Me:  What is Khloe wearing on her head?  Does she believe she is a princess or is that her Halloween costume?  Wait, why are the credits rolling?  Is it over?  It can’t be over!!

Brief pause.

Me:  For the love of all that is holy, what is wrong with me?!?!

Pause.  Grab for remote and quickly hit the channel guide.

Me:  Damn, I can’t believe they’re not rebroadcasting this episode tonight.  I wonder if “Real Housewives” is on.

Sunday, January 23, 2011

Bruce Jenner Was a Quarterback ... Wasn't He?

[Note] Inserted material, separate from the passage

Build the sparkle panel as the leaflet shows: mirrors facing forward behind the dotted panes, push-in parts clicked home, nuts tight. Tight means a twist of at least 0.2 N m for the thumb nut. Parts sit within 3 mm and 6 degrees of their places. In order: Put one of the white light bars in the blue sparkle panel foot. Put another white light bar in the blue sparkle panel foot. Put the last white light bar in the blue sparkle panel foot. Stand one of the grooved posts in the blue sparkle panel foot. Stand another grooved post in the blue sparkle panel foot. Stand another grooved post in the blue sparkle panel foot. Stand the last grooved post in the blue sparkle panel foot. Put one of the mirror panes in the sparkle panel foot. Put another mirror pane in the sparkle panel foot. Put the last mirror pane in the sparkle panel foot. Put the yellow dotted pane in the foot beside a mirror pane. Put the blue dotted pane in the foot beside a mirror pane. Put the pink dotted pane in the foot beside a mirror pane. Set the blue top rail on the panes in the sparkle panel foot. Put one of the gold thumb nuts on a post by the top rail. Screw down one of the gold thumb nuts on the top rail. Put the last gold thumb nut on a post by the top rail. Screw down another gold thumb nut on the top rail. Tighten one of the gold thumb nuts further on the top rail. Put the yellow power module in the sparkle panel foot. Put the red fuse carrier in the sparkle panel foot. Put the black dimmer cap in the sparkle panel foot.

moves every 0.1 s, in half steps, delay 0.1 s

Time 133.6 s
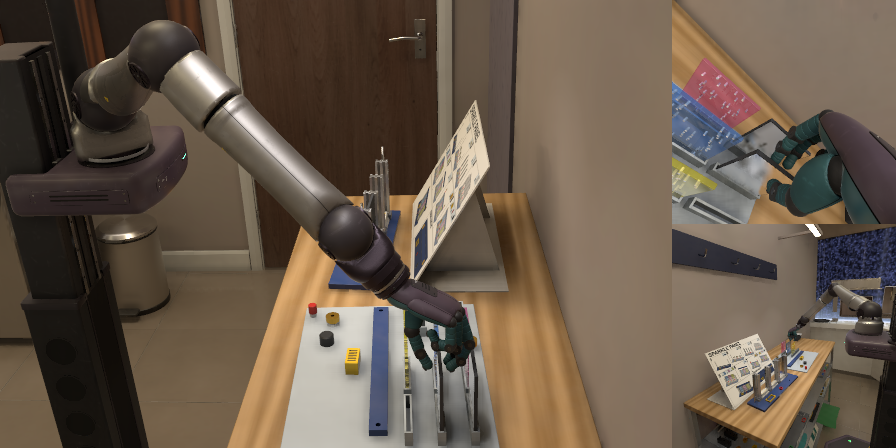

Bears/Packers game, Keeping Up With the Kardashians marathon?  Bears/Packers game, Keeping Up With the Kardashians marathon?  Bears/Packers game ....

I think we all know how this ends.

Monday, January 17, 2011

iAmTypingThisOnAMac

In honor of the two-year anniversary of my switch from a small pink flip phone (also known as “the Barbie phone”), I celebrate with a list of the top ten names that Apple should consider renaming its beloved iPhone.

(10)          iText
(9)            iEmail
(8)            iDropCalls
(7)            iPlayUnblockMe
(6)            iDropMoreCallsThaniComplete
(5)            iDropCallsAnyTimeAndAnywhere
(4)            iHaveAnAppForDroppingCalls
(3)            iSearchForPornOnTheInternet
(2)            iAmTotallyNotKiddingAboutHowManyCallsiDrop
(1)            iDropSoManyCallsThatTheOnlyReasonYouWillKeepMeIsBecauseiSurf
    TheWebForPornAndPlayUnblockMe

(Note:  Mr. Jobs, I LOVE my iPhone.  I would never part with it . . . although I am considering owning a separate “phone” so as to allow me to actually complete calls.  I have encouraged at least three friends to purchase iPhones and they love them (though I haven’t actually spoken to them in awhile because, well, we have iPhones.  But we text a LOT!).  Did I mention I love you?  Please don’t sue me.)